Tuesday, January 17, 2012

Living on the cheap

Today I was at Elli's school doing some volunteer work for the games club.  For some reason we have 12 Monopoly boards there despite the fact that the game takes forever, has a bazillion pieces and isn't good so we spent an awful lot of our time trying to assemble complete sets from the chaos and eventually pitching things into the recycling.  We had some interesting conversations while sorting through the bits about child rearing and such since it turns out that everybody else there was a stay at home parent with at least 2 children.  All of them found that their kids were massively different from one another.  They talked about having to maintain completely separate discipline and reward systems for each child and what a struggle it was to adjust on the fly to each child needing such opposite behaviour on their part.  It is a challenging thing I am sure though I have not done it myself.  I suspect it is a lot like being a manager in that there is always a disconnect between how you want to run things and how things need to be run to get the most out of your workers and different workers need different things.  No matter how careful you are there will be a balancing act between changing the rules for each person as necessary and maintaining a constant set of rules for consistency.

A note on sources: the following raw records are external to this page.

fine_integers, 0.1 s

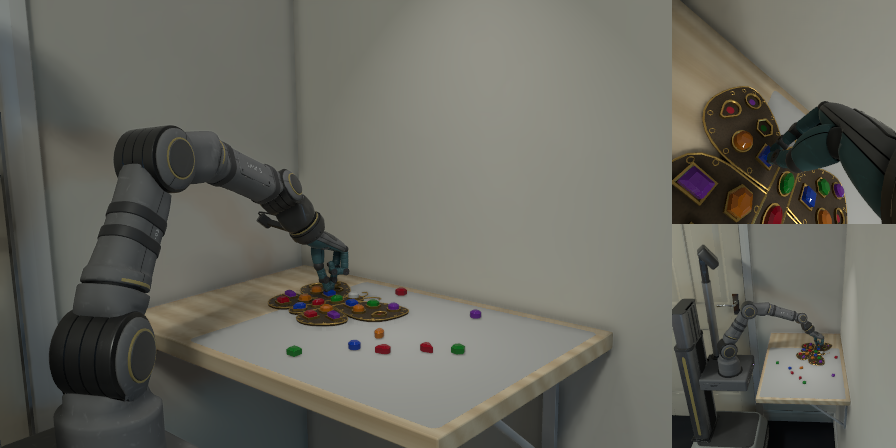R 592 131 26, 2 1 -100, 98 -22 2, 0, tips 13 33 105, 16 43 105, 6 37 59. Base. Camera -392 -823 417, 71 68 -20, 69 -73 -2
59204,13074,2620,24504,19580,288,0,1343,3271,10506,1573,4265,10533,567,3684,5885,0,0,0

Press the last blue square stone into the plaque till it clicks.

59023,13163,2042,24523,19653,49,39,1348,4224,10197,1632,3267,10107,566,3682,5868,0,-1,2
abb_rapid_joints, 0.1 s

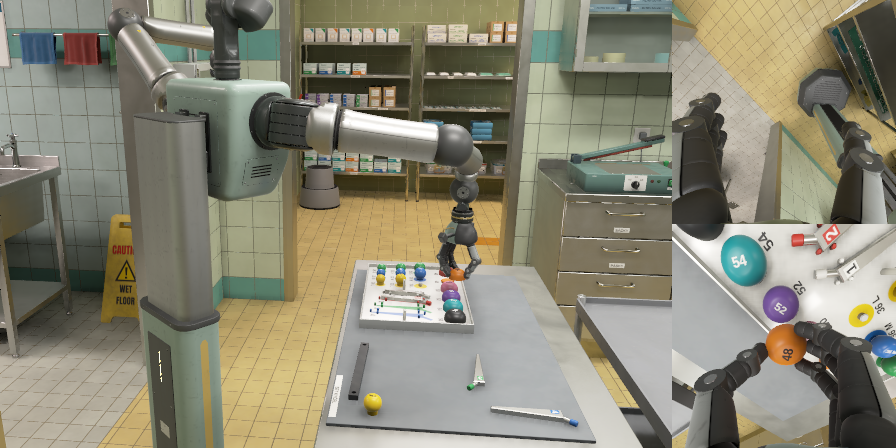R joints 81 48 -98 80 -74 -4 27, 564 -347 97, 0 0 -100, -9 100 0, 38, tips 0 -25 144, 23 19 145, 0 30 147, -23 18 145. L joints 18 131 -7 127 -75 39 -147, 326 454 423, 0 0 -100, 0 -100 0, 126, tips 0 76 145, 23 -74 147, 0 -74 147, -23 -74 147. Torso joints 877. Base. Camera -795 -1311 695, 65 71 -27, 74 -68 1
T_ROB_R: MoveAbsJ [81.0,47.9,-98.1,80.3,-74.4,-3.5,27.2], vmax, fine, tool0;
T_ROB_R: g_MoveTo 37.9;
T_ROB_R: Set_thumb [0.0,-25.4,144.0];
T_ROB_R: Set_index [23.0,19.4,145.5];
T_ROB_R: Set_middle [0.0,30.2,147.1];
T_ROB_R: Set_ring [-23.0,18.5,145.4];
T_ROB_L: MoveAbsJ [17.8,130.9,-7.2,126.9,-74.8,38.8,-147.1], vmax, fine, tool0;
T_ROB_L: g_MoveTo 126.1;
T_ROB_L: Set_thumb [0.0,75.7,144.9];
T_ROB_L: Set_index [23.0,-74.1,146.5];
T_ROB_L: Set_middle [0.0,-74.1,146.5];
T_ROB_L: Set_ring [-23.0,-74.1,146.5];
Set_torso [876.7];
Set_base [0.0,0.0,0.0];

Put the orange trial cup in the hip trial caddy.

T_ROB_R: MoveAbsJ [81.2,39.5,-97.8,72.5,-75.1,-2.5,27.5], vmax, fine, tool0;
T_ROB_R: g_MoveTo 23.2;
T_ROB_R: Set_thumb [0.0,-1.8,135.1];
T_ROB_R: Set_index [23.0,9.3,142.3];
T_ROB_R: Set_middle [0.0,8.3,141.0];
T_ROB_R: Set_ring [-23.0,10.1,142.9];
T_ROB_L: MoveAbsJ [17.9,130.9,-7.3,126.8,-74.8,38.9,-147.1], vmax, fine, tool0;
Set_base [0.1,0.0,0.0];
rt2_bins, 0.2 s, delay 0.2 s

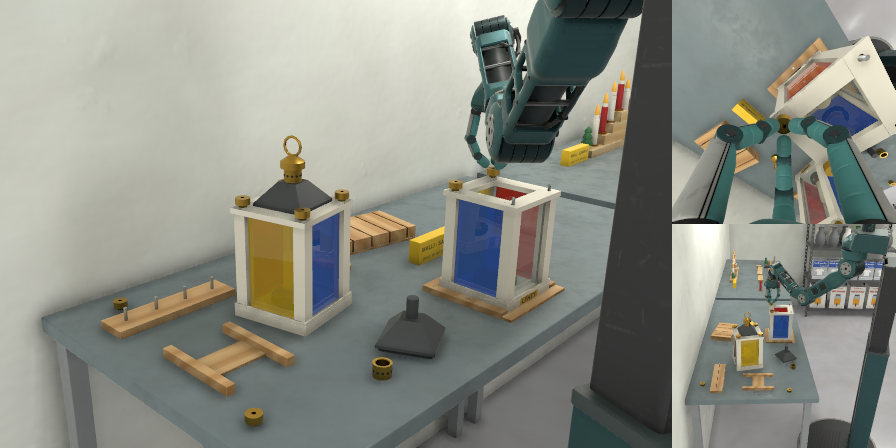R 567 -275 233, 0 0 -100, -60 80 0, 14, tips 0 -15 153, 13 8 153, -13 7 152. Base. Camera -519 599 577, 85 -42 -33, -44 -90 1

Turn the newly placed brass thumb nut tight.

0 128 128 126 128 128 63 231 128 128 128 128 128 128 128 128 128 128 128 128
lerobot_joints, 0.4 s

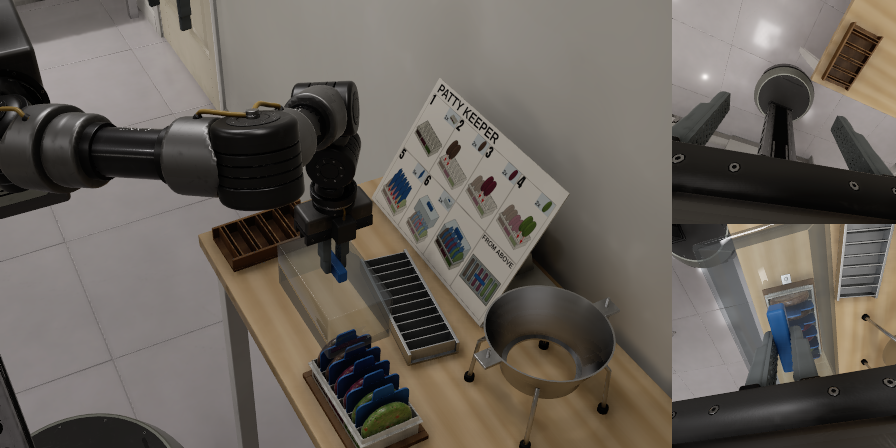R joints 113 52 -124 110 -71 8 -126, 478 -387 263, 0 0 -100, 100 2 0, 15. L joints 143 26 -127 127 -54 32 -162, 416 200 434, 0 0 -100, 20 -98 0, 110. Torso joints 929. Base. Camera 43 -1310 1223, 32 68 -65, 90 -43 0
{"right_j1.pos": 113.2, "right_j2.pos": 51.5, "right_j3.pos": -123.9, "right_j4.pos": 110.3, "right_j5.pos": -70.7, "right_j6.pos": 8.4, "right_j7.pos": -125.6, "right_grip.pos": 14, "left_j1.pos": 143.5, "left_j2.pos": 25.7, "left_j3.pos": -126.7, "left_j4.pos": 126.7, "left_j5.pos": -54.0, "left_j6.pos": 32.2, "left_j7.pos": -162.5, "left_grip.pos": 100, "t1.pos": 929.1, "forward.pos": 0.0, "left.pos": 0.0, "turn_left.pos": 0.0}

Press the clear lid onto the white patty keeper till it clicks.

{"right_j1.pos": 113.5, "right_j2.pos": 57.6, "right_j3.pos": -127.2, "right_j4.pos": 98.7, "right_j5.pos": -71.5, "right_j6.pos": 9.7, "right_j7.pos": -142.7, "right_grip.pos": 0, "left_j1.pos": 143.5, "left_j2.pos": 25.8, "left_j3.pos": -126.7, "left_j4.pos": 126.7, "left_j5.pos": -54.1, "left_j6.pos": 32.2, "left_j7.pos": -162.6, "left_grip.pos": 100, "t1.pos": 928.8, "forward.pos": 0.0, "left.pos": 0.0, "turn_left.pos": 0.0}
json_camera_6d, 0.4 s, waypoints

I talked a little bit about my only experience with this sibling difference:  My penny pinching and my brother's much more normal spending habits.  He is on the frugal side of average but I am freakishly so making him look like a spendthrift.  My parents could literally have handed me the keys to the vault and I still would have only spent $100 outside of food, books and lodging in my first university term; such refusal to spend money is simply part of my makeup.  The folks I was working with asked me how I did that and jokingly suggested I come by their houses and tell them how to live on so little which I thought was really funny because I haven't any idea what I would tell them.  What would I say?  Don't ever buy anything?  Spend all of your time playing old videogames and playing card games with decks you got for free?  I keep on wearing clothing with holes and stains until somebody randomly gives me a replacement for Christmas or somesuch - that isn't the sort of hint anybody needs or wants.

I'm not holding this up as an example of virtue either as it is just the way I am rather than something I work at.  I don't replace things mostly because I would rather use my old things than go out to a store and buy new things.  There just isn't that desire to go shopping and get new stuff in me for some reason.  I can enjoy a new thing when I get it but somehow I lack that normal desire to get new stuff.  Most people have to fight the temptation to duck into a store and buy something new that they see on display but I have to fight the temptation to never visit a store under any circumstances and be clothed only in rags.  There are plenty of books out there talking about financial restraint but I can't see myself writing one.  The book would start and end with "Stop wanting stuff and cultivate the ability to be content with poverty."  Yeah, that isn't going to fly.  For one I need 200 pages of crap that won't work to fill it in, and for two nobody would buy it.

1 comment:

  1. You have just figured out your new career! Some people need a personal shopper. Most people need a personal shopper-stopper. With fading economic times, paying for your money saving advice would be an overall gain to them.